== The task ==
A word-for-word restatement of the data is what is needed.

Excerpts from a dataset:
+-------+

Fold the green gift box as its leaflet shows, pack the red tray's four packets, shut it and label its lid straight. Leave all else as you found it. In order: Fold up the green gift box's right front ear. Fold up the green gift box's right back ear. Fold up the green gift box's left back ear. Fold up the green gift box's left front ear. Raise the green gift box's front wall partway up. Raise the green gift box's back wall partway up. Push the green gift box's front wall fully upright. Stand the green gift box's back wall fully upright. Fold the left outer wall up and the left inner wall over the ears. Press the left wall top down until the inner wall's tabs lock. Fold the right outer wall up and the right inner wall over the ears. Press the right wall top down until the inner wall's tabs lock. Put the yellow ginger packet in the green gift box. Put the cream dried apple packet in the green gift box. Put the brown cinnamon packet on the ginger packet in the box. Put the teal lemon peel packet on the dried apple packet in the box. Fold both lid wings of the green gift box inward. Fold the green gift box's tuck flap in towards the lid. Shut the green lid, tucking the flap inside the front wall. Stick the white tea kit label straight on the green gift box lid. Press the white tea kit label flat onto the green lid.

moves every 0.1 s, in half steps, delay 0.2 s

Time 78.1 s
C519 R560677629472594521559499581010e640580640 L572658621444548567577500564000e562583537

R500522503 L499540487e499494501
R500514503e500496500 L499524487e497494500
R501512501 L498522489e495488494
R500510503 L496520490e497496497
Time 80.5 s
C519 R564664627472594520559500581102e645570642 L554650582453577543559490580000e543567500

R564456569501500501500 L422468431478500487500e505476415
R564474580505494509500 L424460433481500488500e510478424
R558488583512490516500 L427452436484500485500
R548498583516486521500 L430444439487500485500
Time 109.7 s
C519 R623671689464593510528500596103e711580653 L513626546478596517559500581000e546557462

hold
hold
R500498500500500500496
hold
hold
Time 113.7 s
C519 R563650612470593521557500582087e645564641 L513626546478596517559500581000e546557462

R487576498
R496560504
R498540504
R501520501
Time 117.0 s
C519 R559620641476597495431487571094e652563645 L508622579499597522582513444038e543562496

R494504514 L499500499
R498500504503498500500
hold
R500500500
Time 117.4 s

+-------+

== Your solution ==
Fold the green gift box as its leaflet shows, pack the red tray's four packets, shut it and label its lid straight. Leave all else as you found it. In order: Fold up the green gift box's right front ear. Fold up the green gift box's right back ear. Fold up the green gift box's left back ear. Fold up the green gift box's left front ear. Raise the green gift box's front wall partway up. Raise the green gift box's back wall partway up. Push the green gift box's front wall fully upright. Stand the green gift box's back wall fully upright. Fold the left outer wall up and the left inner wall over the ears. Press the left wall top down until the inner wall's tabs lock. Fold the right outer wall up and the right inner wall over the ears. Press the right wall top down until the inner wall's tabs lock. Put the yellow ginger packet in the green gift box. Put the cream dried apple packet in the green gift box. Put the brown cinnamon packet on the ginger packet in the box. Put the teal lemon peel packet on the dried apple packet in the box. Fold both lid wings of the green gift box inward. Fold the green gift box's tuck flap in towards the lid. Shut the green lid, tucking the flap inside the front wall. Stick the white tea kit label straight on the green gift box lid. Press the white tea kit label flat onto the green lid.

moves every 0.1 s, in half steps, delay 0.2 s

Time 78.1 s
C519 R560677629472594521559499581010e640580640 L572658621444548567577500564000e562583537

R500522503 L499540487e499494501
R500514503e500496500 L499524487e497494500
R501512501 L498522489e495488494
R500510503 L496520490e497496497
Time 80.5 s
C519 R564664627472594520559500581102e645570642 L554650582453577543559490580000e543567500

R564456569501500501500 L422468431478500487500e505476415
R564474580505494509500 L424460433481500488500e510478424
R558488583512490516500 L427452436484500485500
R548498583516486521500 L430444439487500485500
Time 109.7 s
C519 R623671689464593510528500596103e711580653 L513626546478596517559500581000e546557462

hold
hold
R500498500500500500496
hold
hold
Time 113.7 s
C519 R563650612470593521557500582087e645564641 L513626546478596517559500581000e546557462

R487576498
R496560504
R498540504
R501520501
Time 117.0 s
C519 R559620641476597495431487571094e652563645 L508622579499597522582513444038e543562496

R494504514 L499500499
R498500504503498500500
hold
R500500500
Time 117.4 s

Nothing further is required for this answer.